Virus classification
- (unranked): Virus
- Realm: Riboviria
- Kingdom: Orthornavirae
- Phylum: Kitrinoviricota
- Class: Alsuviricetes
- Order: Martellivirales
- Family: Bromoviridae
- Genus: Cucumovirus
- Species: See text

= Cucumovirus =

Genus of viruses

Cucumovirus is a genus of viruses, in the family Bromoviridae. Plants serve as natural hosts. There are four species in this genus.

==Taxonomy==
The following species are assigned to the genus, listed by scientific name and followed by their common names:
- Cucumovirus CMV, Cucumber mosaic virus
- Cucumovirus GMMV, Gayfeather mild mottle virus
- Cucumovirus PSV, Peanut stunt virus
- Cucumovirus TAV, Tomato aspermy virus

==Structure==
Viruses in the genus Cucumovirus are non-enveloped, with icosahedral and Spherical geometries, and T=3 symmetry. The diameter is around 29 nm. Genomes are linear and segmented, tripartite.

| Genus | Structure | Symmetry | Capsid | Genomic arrangement | Genomic segmentation |
|---|---|---|---|---|---|
| Cucumovirus | Icosahedral | T=3 | Non-enveloped | Linear | Segmented |

==Life cycle==
Viral replication is cytoplasmic. Entry into the host cell is achieved by penetration into the host cell. Replication follows the positive stranded RNA virus replication model. Positive stranded rna virus transcription, using the internal initiation model of subgenomic rna transcription is the method of transcription.
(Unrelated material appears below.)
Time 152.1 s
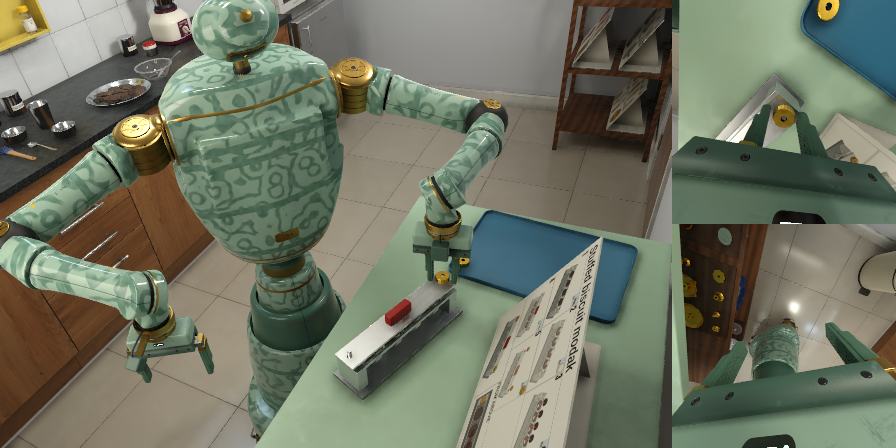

The virus exits the host cell by tubule-guided viral movement. Plants serve as the natural host. Transmission routes are mechanical and contact.

| Genus | Host details | Tissue tropism | Entry details | Release details | Replication site | Assembly site | Transmission |
|---|---|---|---|---|---|---|---|
| Cucumovirus | Plants | None | Viral movement; mechanical inoculation | Viral movement | Cytoplasm | Cytoplasm | Mechanical inoculation: insects; contact |

==Epidemiology==
It is thought that cucumoviruses are present worldwide, being known to occur in Eurasia, Australia, Canada, France, India, Japan, North and South Korea, Morocco, New Zealand, Poland, Spain, the US, and the former USSR. Its natural hosts belong to the domain Eukaryota. The virus is transmitted by vector, mechanical inoculation, grafting, or seeds, and it is transmitted in a non-persistent manner. The vectors may be arthropods, specifically insects of the order Hemiptera, family Aphididae (colloquially one would say cucumovirus is transmitted by aphids).